Volvo CE is also innovating with alternative fuels and digital tools. “We’ve recently introduced concepts like battery electric powered mini tandem compactors—designed and manufactured in India. These received great attention in the Excon 2023 and Bharat Mobility show,” Krishnan said.
On localisation, he added: “Our commitment to the ‘Make in India’ initiative is through our localised production and continuous improvement efforts. While we maintain global standards in product design and quality, we’ve adapted our offerings to suit the Indian market’s specific requirements.”
Decarbonising construction
Union Minister Nitin Gadkari has been outspoken about the sector’s overdependence on diesel. He told the industry: “CNG, ethanol, methanol, biodiesel, LNG, electric—these are all part of our roadmap.”
His reasoning is economic as much as environmental: “According to IIT Kanpur and IIT Chennai, our logistics cost is 16 per cent. China’s is 8 per cent. In European countries it is around 12 per cent, and in the US it is just 6 per cent. Our target is to bring logistics cost into single digits—9 per cent.”
On hydrogen, Gadkari is unequivocal: “We are creating hydrogen fuelling stations and corridors. Hydrogen is the fuel of the future, and we are moving towards it.”
On ethanol, he stressed rural benefits: “Ethanol is not just about reducing imports; it means giving our farmers a new market.”
Sustainable materials and methods
Technological innovation in materials is another bright spot. Satyanarayan Purohit, VP, Dilip Buildcon, noted: “Cold-mix technology, which uses emulsions instead of traditional hot asphalt, is now being used in various projects across India.”
Warm-mix asphalt, which requires lower compaction temperatures, is gaining ground for its energy savings.
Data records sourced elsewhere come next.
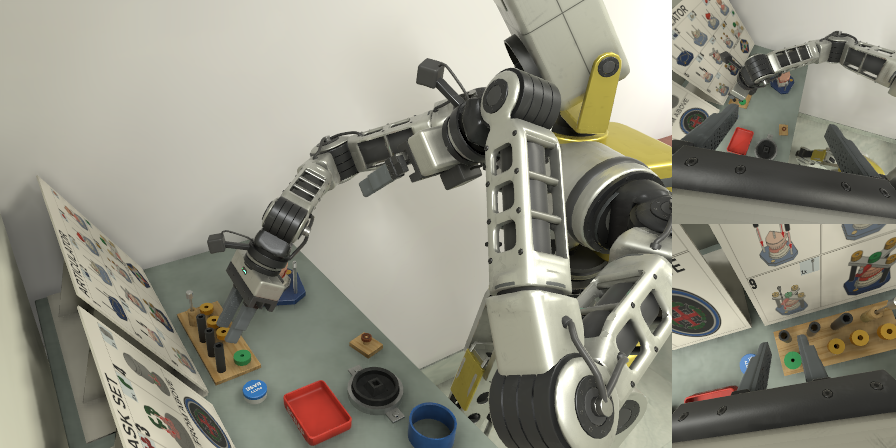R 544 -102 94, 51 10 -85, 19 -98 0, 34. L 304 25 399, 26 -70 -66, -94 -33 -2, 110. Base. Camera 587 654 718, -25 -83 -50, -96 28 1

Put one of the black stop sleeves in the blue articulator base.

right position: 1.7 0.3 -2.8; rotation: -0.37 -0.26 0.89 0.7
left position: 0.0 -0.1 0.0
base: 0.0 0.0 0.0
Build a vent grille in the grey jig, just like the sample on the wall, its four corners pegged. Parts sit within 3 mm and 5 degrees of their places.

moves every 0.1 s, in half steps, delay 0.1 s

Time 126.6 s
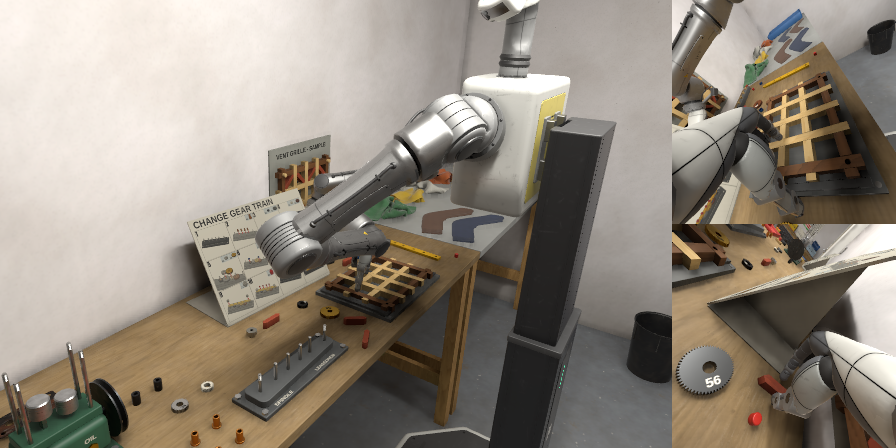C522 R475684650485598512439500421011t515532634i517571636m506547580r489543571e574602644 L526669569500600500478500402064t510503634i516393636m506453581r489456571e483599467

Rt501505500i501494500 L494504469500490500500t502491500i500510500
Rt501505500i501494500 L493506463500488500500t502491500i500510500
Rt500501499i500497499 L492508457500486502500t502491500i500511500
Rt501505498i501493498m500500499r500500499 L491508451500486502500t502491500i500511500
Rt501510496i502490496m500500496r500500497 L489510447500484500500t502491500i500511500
Stone Mastic Asphalt (SMA), reinforced with polymer-modified bitumen, is being adopted on high-traffic corridors like the Delhi–Katra and Delhi–Vadodara expressways. These methods collectively reduce emissions while extending road life.
The accountability shift
Experts argue that the road sector must move from a specification-driven approach to a performance-driven framework. Saraswat suggested: “Performance-based evaluation would include post-construction audits based on the International Roughness Index (IRI), rut depth and deflection… and would penalise contractors under the defect liability period for early deterioration.”
Das reinforced this point: “The need now is not just specification but on-ground accountability and digital tracking of lifecycle performance.”
Such frameworks would incentivise contractors and OEMs to invest in quality-enhancing technologies like intelligent compaction and advanced pavers, rather than taking shortcuts to win bids.
Gadkari’s broader narrative ties all this together: “This is not just about fuel. It is about the future of India’s economy, our villages, and our environment.” His vision is one where reducing oil imports, empowering farmers, and cutting logistics costs converge with climate responsibility.
Road safety, too, is central. “Accidents are my biggest concern,” Gadkari admitted. He has urged the integration of safety into school curricula and insisted: “There can be no compromise—whether it is in machine quality, road quality, or environmental standards.”
Global developments also matter. The acquisition of LeeBoy by Fayat Group signals ongoing consolidation, with OEMs positioning for a market where digital compliance, sustainability, and lifecycle services become non-negotiable.
As Singh said: “Making a road world-class will not last more than four or five years if it is not maintained in a world-class manner.” The same could be said for the equipment business itself: in this new cycle, only those who can deliver quality, efficiency, and sustainability will endure.